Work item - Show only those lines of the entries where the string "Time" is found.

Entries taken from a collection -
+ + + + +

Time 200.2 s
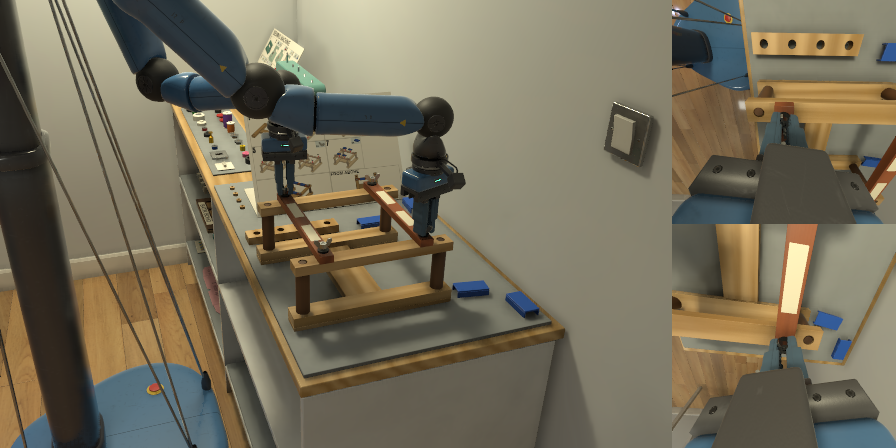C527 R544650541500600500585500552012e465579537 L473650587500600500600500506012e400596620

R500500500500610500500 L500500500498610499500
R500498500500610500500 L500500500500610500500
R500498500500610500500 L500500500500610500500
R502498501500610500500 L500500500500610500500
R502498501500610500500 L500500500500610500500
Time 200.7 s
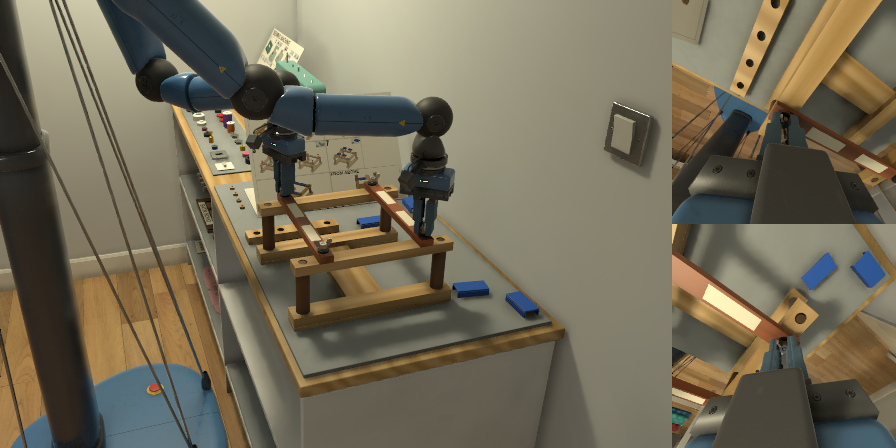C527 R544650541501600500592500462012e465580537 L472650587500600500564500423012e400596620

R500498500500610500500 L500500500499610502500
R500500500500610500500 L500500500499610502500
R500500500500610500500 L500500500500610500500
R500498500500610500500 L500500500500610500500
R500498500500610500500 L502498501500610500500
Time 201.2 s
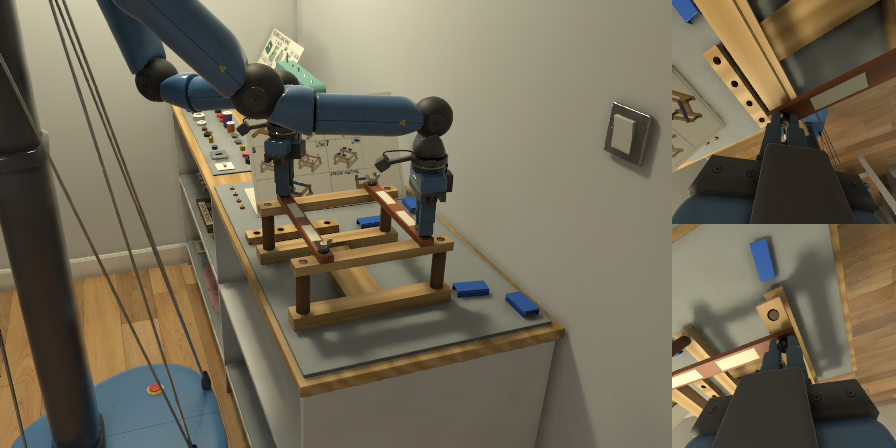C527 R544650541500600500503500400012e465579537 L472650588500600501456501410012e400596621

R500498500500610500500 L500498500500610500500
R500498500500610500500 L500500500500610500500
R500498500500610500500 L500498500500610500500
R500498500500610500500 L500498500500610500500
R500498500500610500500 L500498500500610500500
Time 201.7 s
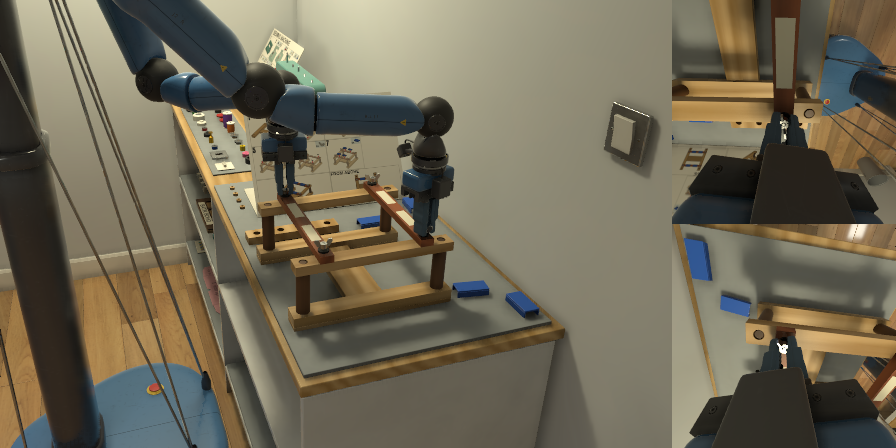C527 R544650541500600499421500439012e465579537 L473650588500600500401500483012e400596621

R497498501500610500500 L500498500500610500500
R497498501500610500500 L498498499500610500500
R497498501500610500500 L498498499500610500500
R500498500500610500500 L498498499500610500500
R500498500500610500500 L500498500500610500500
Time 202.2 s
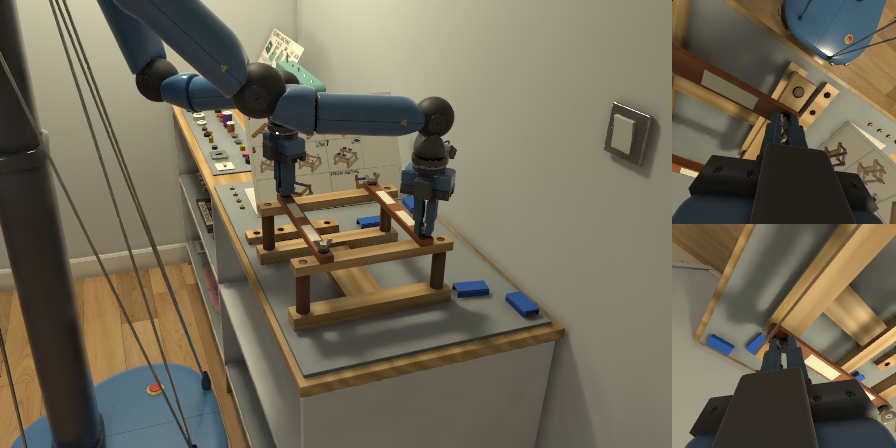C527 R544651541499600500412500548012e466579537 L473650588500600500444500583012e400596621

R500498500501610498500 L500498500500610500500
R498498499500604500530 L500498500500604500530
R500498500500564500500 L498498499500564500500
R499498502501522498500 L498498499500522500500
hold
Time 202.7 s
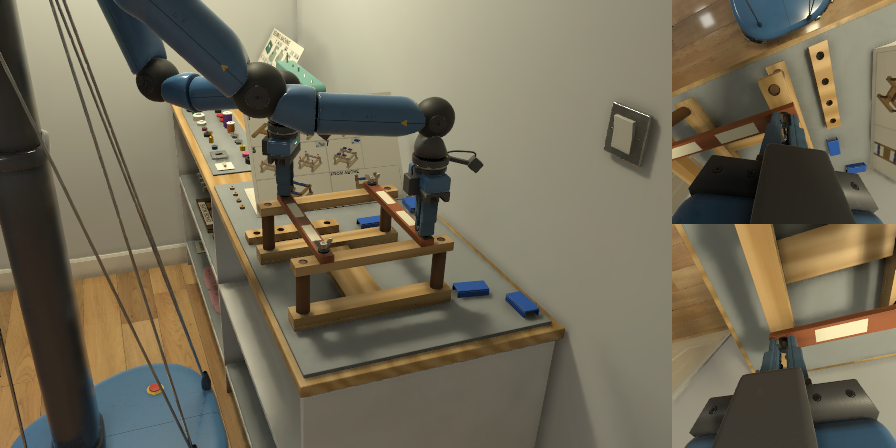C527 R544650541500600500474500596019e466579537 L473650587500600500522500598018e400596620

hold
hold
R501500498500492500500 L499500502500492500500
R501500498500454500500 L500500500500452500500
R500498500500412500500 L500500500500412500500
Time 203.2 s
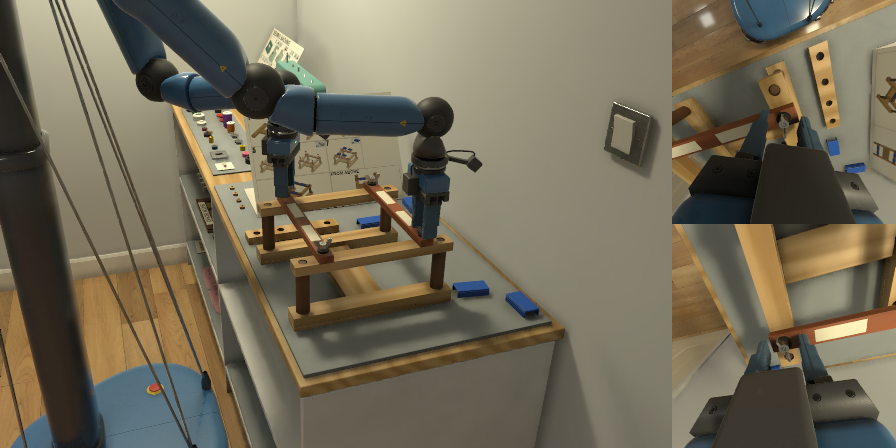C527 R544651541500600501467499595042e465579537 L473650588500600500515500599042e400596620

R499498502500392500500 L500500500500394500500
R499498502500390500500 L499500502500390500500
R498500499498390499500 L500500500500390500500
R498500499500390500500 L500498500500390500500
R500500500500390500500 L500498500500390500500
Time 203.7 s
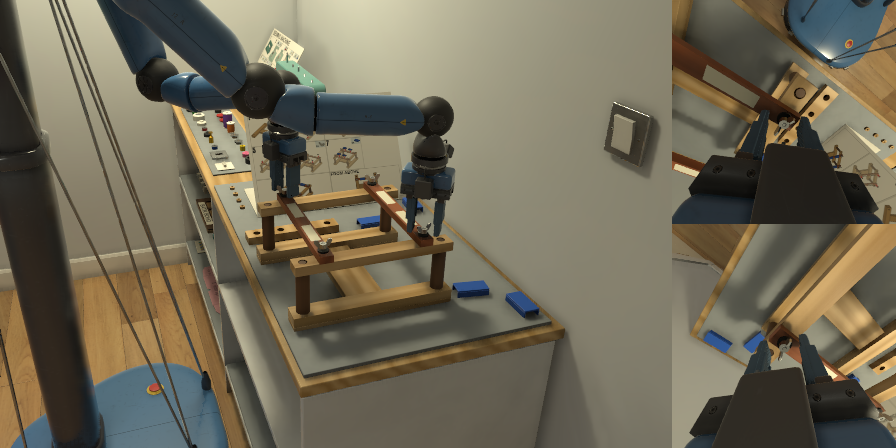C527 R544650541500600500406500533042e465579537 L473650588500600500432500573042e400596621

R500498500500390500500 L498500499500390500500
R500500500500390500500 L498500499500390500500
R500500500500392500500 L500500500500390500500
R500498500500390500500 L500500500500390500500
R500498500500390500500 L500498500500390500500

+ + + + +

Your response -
Time 200.2 s
Time 200.7 s
Time 201.2 s
Time 201.7 s
Time 202.2 s
Time 202.7 s
Time 203.2 s
Time 203.7 s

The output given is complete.